Clay’s visitation schedule was as follows: (1) during the school year, Clay had the
children “every weekend from Friday at 6 p.m. until school commences on
Monday morning” except for the first full weekend of each month when the
children remain with Yolanda; and (2) during the summer, Clay had the children
the same times as during the school year except he returned the children at 6 p.m.

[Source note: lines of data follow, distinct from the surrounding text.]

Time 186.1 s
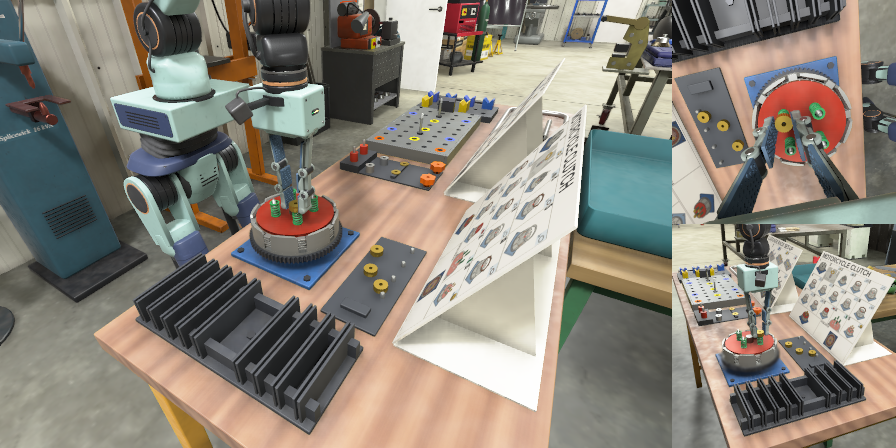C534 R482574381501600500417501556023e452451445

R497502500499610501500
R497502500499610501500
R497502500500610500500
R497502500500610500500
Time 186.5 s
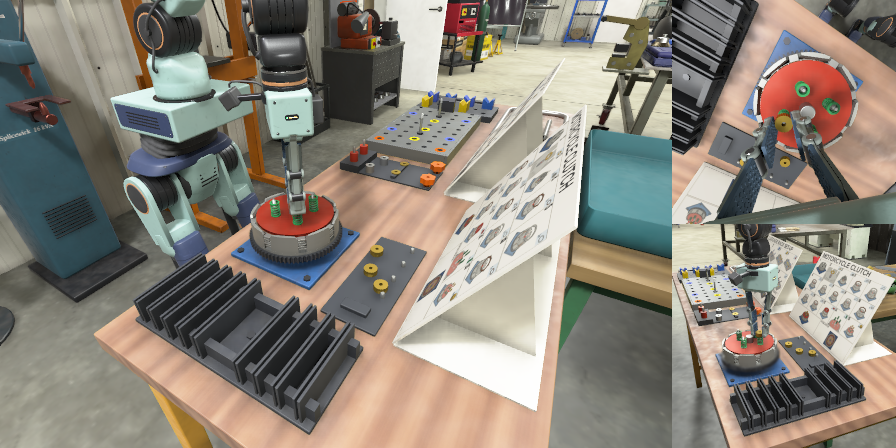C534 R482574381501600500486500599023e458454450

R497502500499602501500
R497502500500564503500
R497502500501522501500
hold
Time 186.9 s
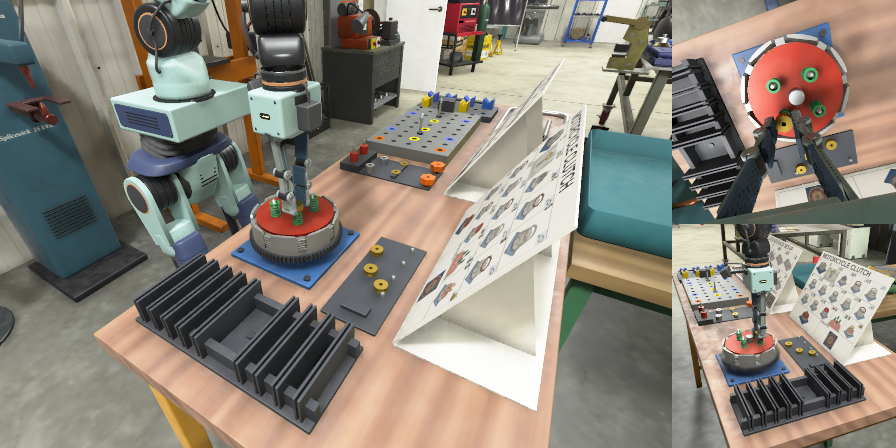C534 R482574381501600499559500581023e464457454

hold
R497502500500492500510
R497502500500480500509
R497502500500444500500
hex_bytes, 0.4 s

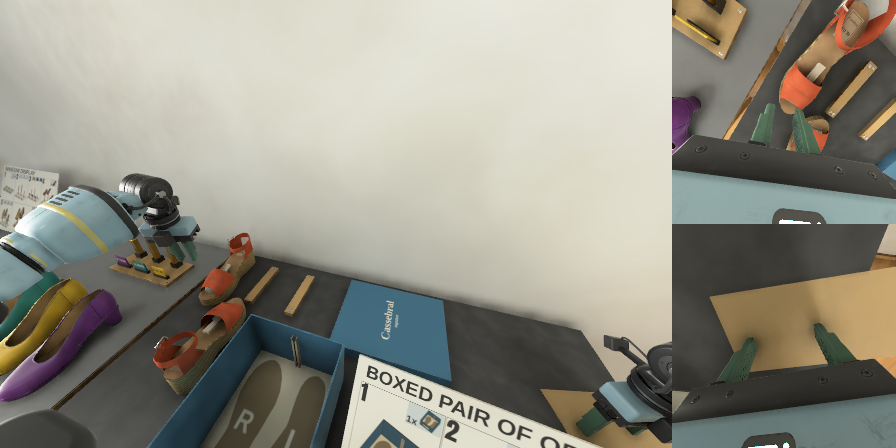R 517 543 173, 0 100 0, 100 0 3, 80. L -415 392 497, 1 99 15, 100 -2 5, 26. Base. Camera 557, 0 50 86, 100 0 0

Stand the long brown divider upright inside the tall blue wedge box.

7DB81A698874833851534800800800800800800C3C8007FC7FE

on Sunday. Under the decree, Clay was also ordered to pay child support of
$67.15 per week.
Clay subsequently filed a motion to decrease or eliminate child
support. Therein, Clay argued that his child support should be decreased because
he had experienced a 15 percent reduction in income. Alternatively, Clay argued
that his child support should be eliminated because he and Yolanda shared joint
legal and physical custody of the children. By order entered December 3, 2007,
the circuit court granted Clay’s motion to decrease child support and set support at
$57.45 per week. The court denied Clay’s motion to eliminate child support. This
Clay contends the circuit court erred by denying his motion to
eliminate child support. He relies upon Plattner v. Plattner, 228 S.W.3d 577
(Ky.App. 2007) for his contention that child support should be eliminated.
Specifically, Clay maintains that he and Yolanda share joint legal and physical
custody of the children, enjoy “nearly equal physical custodial/parenting time,”
and “incur nearly equal expenses” while “earning nearly equal incomes.” For the
reasons hereinafter stated, we disagree.
Under KRS 403.211(2) and (3), a circuit court may deviate from the
child support guidelines only if the court finds that application of the guidelines
would be unjust or inappropriate. Plattner, 228 S.W.3d 577. And, it has been
recognized that an “equal division of physical custody may constitute valid
grounds for deviating from the guidelines” and awarding no child support. Id. at
579. Furthermore, it is well-settled that the establishment and modification of
child support are within the sound discretion of the circuit court. Vanmeter v.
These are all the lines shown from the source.